Input Function Measurement

Following radiotracer injection, arterial samples were collected every 10 seconds with an automated sampling system for the first 2 minutes, and manually thereafter at longer intervals. A total of 32 samples were obtained per scan. Seven samples (collected at 2, 16, 30, 50, 70, 90, and 120 minutes) were further processed by high-performance liquid chromatography to measure the fraction of plasma activity representing unmetabolized parent compound (18).
A biexponential function was fitted to the seven measured unmetabolized fractions, which was then used to interpolate values between the measurements. The smallest exponential of the unmetabolized fraction curve, λpar, was constrained to the difference between λcer, the terminal rate of washout of cerebellar activity, and λtot, the smallest elimination rate constant of the total plasma activity (31).
The input function was calculated as the product of total counts and interpolated unmetabolized fraction at each time point. The measured input function values (Ca(t) [mCi/ml]) were fitted to a sum of three exponentials from the time of peak plasma activity, and the fitted values were used as the input to the kinetic analysis. The initial distribution volume (Vbol [liters]) was calculated as the ratio of injected dose to peak plasma parent concentration. The clearance of the parent compound (CL [liters/hour]) was calculated as the ratio of the injected dose to the area under the curve of the input function (32).
The high retention (>90%) of free [11C]McN 5652 on the filter precludes the free fraction measurement of [11C]McN 5652; therefore, plasma f1 was not determined (18).

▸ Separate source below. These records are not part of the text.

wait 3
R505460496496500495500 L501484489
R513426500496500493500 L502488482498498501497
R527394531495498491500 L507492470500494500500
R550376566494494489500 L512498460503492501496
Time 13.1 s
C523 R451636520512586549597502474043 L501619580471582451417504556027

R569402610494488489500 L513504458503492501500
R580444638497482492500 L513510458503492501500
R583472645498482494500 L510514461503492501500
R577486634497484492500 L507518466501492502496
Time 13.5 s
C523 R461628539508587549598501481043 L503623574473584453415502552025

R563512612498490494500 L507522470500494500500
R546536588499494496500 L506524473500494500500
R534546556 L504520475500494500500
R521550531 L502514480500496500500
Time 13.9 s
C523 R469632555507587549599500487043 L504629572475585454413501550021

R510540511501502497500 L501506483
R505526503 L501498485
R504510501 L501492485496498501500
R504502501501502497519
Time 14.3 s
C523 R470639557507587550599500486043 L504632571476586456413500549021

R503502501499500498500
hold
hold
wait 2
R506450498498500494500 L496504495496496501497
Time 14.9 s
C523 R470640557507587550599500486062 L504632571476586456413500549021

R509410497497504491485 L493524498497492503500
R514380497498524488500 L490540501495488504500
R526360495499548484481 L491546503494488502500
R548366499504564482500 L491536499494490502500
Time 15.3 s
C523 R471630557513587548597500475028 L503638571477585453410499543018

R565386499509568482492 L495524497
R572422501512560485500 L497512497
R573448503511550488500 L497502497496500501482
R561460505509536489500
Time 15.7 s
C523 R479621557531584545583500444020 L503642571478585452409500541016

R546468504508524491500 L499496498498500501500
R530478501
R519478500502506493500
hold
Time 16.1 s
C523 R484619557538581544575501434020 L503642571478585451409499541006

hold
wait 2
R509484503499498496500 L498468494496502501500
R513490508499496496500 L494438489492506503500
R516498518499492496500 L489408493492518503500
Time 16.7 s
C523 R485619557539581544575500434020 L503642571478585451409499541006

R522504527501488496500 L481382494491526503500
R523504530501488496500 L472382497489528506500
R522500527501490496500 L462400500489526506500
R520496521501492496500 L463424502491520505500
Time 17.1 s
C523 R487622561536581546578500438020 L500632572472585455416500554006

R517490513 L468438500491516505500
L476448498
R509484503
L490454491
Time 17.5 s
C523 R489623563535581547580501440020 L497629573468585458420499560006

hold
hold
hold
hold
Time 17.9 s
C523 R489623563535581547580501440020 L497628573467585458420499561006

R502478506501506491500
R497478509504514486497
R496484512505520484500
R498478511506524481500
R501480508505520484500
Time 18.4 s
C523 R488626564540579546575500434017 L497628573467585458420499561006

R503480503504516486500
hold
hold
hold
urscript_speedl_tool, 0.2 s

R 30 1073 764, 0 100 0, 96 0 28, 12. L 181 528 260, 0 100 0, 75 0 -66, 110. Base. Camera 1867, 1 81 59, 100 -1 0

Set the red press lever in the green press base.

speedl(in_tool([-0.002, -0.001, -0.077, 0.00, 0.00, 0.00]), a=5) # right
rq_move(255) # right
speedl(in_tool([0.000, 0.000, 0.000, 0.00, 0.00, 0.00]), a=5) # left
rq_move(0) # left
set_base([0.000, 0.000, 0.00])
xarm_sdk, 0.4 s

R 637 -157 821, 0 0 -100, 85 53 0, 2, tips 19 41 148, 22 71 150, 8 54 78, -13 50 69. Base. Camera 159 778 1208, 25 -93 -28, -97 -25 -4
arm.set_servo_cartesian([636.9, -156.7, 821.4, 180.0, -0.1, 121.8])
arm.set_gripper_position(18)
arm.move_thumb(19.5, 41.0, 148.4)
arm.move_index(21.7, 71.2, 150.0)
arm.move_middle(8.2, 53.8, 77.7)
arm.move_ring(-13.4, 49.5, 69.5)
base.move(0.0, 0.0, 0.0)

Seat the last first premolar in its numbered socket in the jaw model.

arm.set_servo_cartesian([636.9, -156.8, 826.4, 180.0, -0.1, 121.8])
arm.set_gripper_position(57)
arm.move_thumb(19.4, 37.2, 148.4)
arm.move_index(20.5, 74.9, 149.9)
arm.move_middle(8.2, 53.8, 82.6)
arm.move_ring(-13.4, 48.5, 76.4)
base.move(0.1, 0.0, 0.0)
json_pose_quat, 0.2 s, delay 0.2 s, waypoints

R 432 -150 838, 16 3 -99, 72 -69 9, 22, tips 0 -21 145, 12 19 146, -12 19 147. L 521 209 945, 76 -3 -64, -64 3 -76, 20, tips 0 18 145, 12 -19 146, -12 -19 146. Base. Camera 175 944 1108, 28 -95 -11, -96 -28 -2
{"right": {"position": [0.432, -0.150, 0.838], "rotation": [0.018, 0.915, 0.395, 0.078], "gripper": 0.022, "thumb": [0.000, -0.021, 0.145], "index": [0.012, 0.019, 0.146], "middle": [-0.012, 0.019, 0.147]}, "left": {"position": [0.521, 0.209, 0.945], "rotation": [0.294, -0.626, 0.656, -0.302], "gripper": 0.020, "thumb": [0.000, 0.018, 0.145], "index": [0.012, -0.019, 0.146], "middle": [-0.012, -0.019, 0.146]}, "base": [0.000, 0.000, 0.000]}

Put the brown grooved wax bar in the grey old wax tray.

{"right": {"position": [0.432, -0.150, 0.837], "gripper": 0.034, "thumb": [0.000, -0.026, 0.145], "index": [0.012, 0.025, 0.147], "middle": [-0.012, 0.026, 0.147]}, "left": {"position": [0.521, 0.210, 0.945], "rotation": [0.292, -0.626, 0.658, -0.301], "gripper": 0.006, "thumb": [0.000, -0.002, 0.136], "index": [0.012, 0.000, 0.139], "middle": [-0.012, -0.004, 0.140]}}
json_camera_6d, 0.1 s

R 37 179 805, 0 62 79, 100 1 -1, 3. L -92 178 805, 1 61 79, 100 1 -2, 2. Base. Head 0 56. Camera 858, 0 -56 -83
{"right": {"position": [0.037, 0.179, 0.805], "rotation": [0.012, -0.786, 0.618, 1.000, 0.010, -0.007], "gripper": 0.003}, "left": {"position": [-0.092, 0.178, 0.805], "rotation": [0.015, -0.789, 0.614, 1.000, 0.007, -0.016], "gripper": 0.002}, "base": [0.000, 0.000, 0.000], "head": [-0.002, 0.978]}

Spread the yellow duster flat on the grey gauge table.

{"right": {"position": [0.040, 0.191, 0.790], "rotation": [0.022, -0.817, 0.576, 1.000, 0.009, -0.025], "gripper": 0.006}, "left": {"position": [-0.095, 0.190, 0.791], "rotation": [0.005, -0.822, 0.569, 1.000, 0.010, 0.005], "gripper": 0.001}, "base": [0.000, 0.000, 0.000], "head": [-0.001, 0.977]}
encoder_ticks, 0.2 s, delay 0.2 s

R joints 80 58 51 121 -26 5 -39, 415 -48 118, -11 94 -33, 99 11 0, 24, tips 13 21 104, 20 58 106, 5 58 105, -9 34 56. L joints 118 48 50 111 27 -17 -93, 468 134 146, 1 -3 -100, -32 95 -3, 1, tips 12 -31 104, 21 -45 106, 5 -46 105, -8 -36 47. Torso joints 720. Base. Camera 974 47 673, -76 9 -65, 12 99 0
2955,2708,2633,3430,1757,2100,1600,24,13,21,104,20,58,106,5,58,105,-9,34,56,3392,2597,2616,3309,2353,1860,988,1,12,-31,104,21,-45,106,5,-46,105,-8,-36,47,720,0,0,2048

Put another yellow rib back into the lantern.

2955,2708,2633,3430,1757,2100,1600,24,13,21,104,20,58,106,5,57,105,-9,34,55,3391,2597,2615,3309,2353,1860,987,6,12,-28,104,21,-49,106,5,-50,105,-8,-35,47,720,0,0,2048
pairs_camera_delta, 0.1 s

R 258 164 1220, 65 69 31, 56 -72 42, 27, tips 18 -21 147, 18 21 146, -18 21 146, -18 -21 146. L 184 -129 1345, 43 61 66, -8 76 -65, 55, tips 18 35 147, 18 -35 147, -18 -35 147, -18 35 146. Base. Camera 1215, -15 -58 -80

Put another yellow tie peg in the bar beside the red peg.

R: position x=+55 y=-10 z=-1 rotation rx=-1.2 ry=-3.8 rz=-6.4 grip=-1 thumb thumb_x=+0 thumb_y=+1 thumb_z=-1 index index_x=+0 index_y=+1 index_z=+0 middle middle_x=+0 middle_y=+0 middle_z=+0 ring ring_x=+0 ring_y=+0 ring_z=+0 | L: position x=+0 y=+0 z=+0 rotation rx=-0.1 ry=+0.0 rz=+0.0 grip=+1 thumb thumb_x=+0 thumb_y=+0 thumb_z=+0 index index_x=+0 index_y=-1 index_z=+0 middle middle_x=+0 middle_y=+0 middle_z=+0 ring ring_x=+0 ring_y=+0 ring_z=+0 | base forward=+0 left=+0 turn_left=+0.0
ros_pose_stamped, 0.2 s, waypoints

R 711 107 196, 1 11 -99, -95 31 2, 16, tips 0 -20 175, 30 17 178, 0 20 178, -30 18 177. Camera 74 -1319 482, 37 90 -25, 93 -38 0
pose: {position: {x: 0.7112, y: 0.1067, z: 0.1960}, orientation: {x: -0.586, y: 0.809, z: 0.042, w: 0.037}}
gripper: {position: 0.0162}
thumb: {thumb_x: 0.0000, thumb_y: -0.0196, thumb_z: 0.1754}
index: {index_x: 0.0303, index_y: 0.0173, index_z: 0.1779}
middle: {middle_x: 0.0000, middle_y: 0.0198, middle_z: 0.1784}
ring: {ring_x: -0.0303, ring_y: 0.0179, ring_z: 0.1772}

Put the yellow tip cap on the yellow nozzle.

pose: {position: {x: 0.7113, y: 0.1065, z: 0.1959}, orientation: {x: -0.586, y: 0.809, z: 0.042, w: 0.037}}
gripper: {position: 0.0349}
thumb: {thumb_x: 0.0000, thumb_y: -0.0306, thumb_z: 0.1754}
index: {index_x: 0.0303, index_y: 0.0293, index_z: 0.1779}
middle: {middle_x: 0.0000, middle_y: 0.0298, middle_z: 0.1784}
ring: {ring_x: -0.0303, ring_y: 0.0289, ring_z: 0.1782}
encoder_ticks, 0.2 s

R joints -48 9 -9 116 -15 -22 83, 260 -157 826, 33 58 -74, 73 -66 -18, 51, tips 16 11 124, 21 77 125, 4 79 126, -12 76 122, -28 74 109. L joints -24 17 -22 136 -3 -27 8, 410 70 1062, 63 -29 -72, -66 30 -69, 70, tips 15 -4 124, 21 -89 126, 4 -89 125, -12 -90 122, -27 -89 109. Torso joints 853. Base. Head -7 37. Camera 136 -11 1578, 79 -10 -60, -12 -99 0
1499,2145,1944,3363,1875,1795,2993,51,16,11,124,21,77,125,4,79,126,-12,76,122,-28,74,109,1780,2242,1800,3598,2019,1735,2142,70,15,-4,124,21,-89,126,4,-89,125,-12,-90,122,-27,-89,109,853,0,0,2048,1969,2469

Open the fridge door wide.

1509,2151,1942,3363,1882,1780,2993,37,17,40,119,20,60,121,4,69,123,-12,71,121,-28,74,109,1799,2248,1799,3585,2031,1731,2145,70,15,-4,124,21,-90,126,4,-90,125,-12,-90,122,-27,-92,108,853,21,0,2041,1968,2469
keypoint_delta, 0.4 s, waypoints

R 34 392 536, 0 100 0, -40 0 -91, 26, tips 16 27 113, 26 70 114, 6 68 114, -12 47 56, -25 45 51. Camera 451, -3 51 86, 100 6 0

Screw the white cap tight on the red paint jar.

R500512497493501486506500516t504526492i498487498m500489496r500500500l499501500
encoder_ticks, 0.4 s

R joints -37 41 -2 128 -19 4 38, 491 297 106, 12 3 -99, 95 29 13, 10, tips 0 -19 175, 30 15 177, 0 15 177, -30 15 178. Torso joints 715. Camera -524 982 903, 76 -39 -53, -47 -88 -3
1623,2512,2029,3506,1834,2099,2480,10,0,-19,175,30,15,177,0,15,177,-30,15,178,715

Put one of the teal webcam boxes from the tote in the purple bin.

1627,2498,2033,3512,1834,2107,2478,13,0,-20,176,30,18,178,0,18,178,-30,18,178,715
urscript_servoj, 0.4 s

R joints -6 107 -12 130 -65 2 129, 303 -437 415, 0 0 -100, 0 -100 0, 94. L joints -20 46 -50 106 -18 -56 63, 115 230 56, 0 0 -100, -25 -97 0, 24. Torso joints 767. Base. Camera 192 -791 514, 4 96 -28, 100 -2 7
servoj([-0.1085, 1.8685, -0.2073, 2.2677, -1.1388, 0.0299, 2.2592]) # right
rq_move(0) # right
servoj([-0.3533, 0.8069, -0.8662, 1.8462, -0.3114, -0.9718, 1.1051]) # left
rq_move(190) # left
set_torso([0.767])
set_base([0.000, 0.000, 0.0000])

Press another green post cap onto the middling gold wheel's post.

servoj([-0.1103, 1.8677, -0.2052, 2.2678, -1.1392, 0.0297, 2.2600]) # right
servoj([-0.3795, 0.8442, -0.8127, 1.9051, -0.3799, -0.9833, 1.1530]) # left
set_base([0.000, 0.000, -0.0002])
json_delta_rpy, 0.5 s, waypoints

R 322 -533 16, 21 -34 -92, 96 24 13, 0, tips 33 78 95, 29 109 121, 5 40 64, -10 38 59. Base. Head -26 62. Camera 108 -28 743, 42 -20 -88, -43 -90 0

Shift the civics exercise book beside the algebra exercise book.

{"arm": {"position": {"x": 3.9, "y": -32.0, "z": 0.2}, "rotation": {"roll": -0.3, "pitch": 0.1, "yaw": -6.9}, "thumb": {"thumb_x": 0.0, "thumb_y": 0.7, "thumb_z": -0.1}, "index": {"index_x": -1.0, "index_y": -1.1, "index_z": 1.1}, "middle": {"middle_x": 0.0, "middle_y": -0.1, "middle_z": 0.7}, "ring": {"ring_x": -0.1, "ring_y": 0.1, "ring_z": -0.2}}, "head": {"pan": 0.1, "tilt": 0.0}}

MRI Acquisition and Segmentation Procedures

MRIs, three-dimensional spoiled gradient-recall acquisition in the steady state, were acquired on a GE 1.5-T Signa Advantage system, as previously described (33). MRI segmentation was performed within MEDx (Sensor Systems, Inc., Sterling, Va.), with original subroutines implemented in MATLAB (The Math Works, Inc., Natick, Mass.). Steps for MRI segmentation included correction for field inhomogeneities, fitting of the intensity distribution to a sum of three Gaussian functions, voxel classification, and post filtering (34).

Image Analysis

Images were reconstructed to a 128×128 matrix (pixel size of 2.5×2.5 mm2). Reconstruction was performed with attenuation correction that used the transmission data and a Shepp 0.5 filter (cutoff 0.5 cycles/projection ray). Reconstructed image files were then processed with the image analysis software MEDx (Sensor Systems, Inc., Sterling, Va.). If indicated following visual inspection, frames were realigned to a frame of reference using a least-squares algorithm for within-modality coregistration (automated image registration) (35). The results of the frame-to-frame realignment were checked again visually. Following frame to frame registration, the 21 frames were summed to one dataset, which was coregistered to the MRI dataset using automated image registration (35). The spatial transformation derived from the summed PET registration procedure was then applied to each individual frame. Thus, each PET frame was resampled in the coronal plane to a voxel volume of 1.5×0.9×0.9 mm3.
Regions of interest (N=10) and region of reference (cerebellum) boundaries were drawn on the MRI according to criteria derived from brain atlases (36, 37) and published reports (3841). Analysis was restricted to regions of interest where serotonin transporter density is high enough to provide a reliable signal. Regions of interest included the midbrain (encompassing serotonin transporter dense structures such as the raphe nuclei, substantia nigra, locus ceruleus, ventral tegmental area, and superior and inferior colliculi), thalamus, dorsal caudate, dorsal putamen, ventral striatum, amygdala, entorhinal cortex, hippocampus, parahippocampal gyrus, and the anterior cingulate cortex. A segmentation-based method was used for the neocortical regions, and a direct identification method was used for the subcortical regions (33). For bilateral regions, right and left values were averaged. The contribution of plasma total activity to the regional activity was calculated assuming a 5% blood volume in the regions of interest (42), and tissue activities were calculated as the total regional activities minus the plasma contribution.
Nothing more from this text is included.